A Few Thoughts on the International Refugee Crisis

It’s that time a year that Christmas trees and decorations adorn shop windows, Christmas songs are playing, and people everywhere are beginning the hustle and bustle of preparing for the holiday season. At the same time, I see signs around that say “Keep Christ in Christmas.” While I don’t disagree with this sentiment I find these words to be especially hollow this year and feel a little like Charlie Brown (see the header image?).

Watching the news, I saw a list of states that have all made an effort to ban refugees from the Middle East. And you know what caught my eye about many of these states? They are the ones that have elected officials who identify themselves as Christians. For those of you who don’t know, I’m in Tulsa, Oklahoma, the buckle of the Bible belt. Our governor professes to be a Christian as do a majority of voters in our state, yet we are trying to refuse refugees fleeing from a land torn by violence at the hands of terrorists.

When the angels greeted the shepherds in the fields, they proclaimed a message that Christians sing every Christmas, “Glory to God in the highest, and on earth peace, good will toward men.” Are we living that good will in our lives, especially offering good will to some of the most vulnerable people when we are turning a blind eye to our brothers and sisters in their suffering and time of need?

Lest we forget, Christ our Lord was a refugee. The Apostle and Evangelist Matthew tells us that after Christ was born, his mother and Joseph had to flee from Israel and make a new home in a strange land because the tyrant Herod was slaughtering innocents throughout Israel. Even after they were told they could return to Israel, they weren’t able to go home but instead made a new home in Nazareth (Matthew 2:13-23). As Christians, we are known by our love for one another and closing ourselves off from those in need is not a sign of love (John 13:35).
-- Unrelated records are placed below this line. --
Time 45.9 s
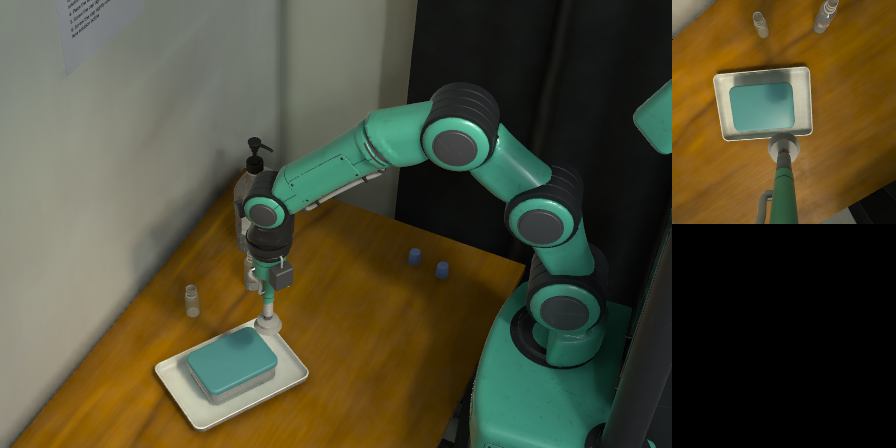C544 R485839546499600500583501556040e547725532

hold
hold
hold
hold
Many of these refugees are fleeing from Syria right now and several of those are our brothers and sisters in Christ. Syria was a cradle of Christian civilization in the Early Church. St. Paul had his conversion on the road to Damascus, which is in present-day Syria. Christians were first called Christians in Antioch which sits on the border with Syria and where St. Paul and St. Barnabas began their missionary journey. Christians in Maaloula still speak Aramaic, the language of Christ. Believers have lived in this region since the time of Christ. As I read about the sister diocese to my diocese in Bosra-Hauran in Syria, my heart breaks. The Christian population has been decimated in Syria from those fleeing the violence, abductions and enslavement of Christians at the hands of terrorist groups from within their own country. We are talking up to 2 million Christians who are suffering right now. Those are just the Christians, not counting the others caught in the middle of this conflict.
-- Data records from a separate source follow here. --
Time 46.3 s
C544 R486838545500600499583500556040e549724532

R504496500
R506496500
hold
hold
As we remember what happened last week, the violent attacks by a terrorist group in Paris, it seems our media has overlooked the violence in Beirut. I’d encourage everyone to read this post for some insight into those events.

The reaction we’re seeing within our own country and I’m reading from Christians is not one in keeping with the teachings of Christ. Let’s remember what Christ told the righteous in Matthew 35:40:

For I was hungry and you gave me food, I was thirsty and you gave me drink, I was a stranger and you welcomed me, I was naked and you clothed me, I was sick and you visited me, I was in prison and you came to me.’ Then the righteous will answer him, saying, ‘Lord, when did we see you hungry and feed you, or thirsty and give you drink? And when did we see you a stranger and welcome you, or naked and clothe you? And when did we see you sick or in prison and visit you?’ And the King will answer them, ‘Truly, I say to you, as you did it to one of the least of these my brothers, you did it to me.’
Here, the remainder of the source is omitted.